Quantfury Gazette
Insurance: contracts of the future
As many are learning more and more about crypto and its respective technology, many industries are pivoting their businesses in a proactive manner, to be more receptive to the technology brought forth by blockchain. An industry that falls within these parameters of adoption and innovation, is the insurance industry, which is a global market that currently generates roughly just over $ 5.5 trillion USD. This means that there is a massive opportunity for a company or companies, whether they be current insurance companies or not, to capitalize on the insurance space, with the new age technology of blockchain. It reminds me of something someone said recently, ”Causing disruption in an industry is not bad, but good; as disruption pushes change, making things more efficient or the business model is changed.”
This brings about the question, how does this affect me? At first it may not be something that affects each one of us directly but it is something that may bring about benefits in our future. Blockchain technology can bring about improvements to the insurance industry, such as reduced operating costs, reduced fraudulent claims and improved risk prevention, receiving real-time data from one’s insurer. Startups powered by blockchain technology in this space, such as Black Insurance or B3i, in the reassurance sector, are already disrupting the insurance space. With blockchain technology, processing and holding data on a distributed ledger allowing the reinsurers to receive verified real-time data from the primary source, without having to involve the insurance companies- maximizing efficiency and cutting out a “middle man” in the process. These ideal efficiencies, along with others will allow policy holders, like ourselves, to collect higher premiums. To put it in perspective, over 21 major insurance investors and institutions such as Munich Reinsurance Co. (BATS EU: MUV2), Allianz SE (BATS EU: ALV), and Ageas SA/NV (BATS EU: AGS) are backing B3i. Doing so, knowing that blockchain technology is capable of reducing operational costs of the reinsuring sector by $5-10 billion USD.
This has caught the eye of tech giants that have already entered the space, like International Business Machines Corp. (NYSE: IBM), by enabling faster verifiable data exchanges, visibility for all parties, and transactions underpinned by pervasive security and trust (smart contracts). These radical transformations in operation that are being claimed by IBM have come about by the disruption that has entered the insurance industry; something IBM was keen on for an opportunity to ideally automate major processes and get ahead of the game.
That said, there is still a lot of work to be done, since smart contracts on blockchain technology, such as on Ethereum network, have limitations.
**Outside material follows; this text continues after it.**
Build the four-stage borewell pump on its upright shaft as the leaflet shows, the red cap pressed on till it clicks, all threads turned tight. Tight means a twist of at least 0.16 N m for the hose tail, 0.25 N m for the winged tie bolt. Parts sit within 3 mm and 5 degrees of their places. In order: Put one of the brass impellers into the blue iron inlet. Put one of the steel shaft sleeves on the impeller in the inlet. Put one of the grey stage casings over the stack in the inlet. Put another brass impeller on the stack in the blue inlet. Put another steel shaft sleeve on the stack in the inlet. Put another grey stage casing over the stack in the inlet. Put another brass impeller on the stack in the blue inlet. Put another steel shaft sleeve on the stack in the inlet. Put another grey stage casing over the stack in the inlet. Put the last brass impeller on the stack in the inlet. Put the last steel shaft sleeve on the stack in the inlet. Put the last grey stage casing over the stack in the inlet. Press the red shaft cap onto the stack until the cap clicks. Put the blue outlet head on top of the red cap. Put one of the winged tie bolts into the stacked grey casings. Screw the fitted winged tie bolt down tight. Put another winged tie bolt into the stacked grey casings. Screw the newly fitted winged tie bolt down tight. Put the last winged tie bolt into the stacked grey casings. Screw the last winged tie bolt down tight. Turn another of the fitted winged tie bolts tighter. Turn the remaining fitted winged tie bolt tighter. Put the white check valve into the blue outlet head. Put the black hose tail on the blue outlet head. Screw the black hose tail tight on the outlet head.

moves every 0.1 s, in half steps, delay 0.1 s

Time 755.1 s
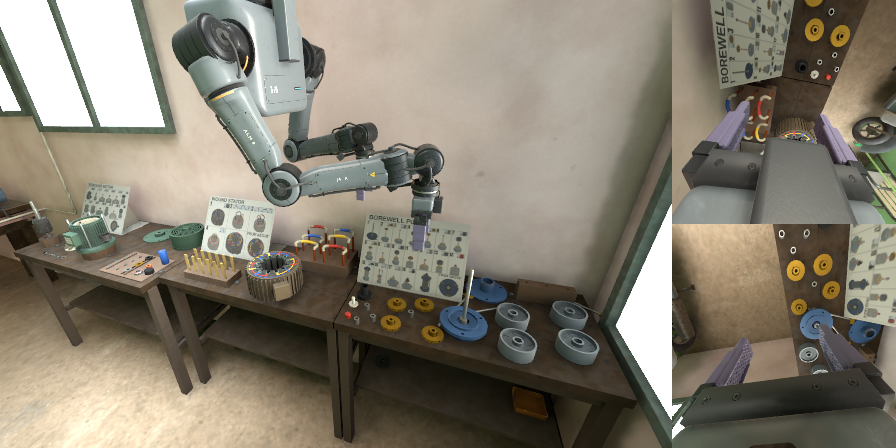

Currently, the advancements in technology allow for smart contracts to provide value only for the most basic types of insurance cases. To put it simply, they can operate only based on a conditional pattern of “if action X, then action Y.” Another major hurdle that must be overcome as well, is the public adoption of such, since in theory, blockchain technology wouldn’t cut out the middleman but would be getting rid of the human factor, which would be substituted by computer code. The current risk is not in the security of the smart contract technology but the code must be flawless. In the case that it’s not, a contract might not be deployed as should, especially if the parameters of the code for the contract were not thought out properly. What this insures us, is that it will still take some time, but breakthroughs are on the horizon.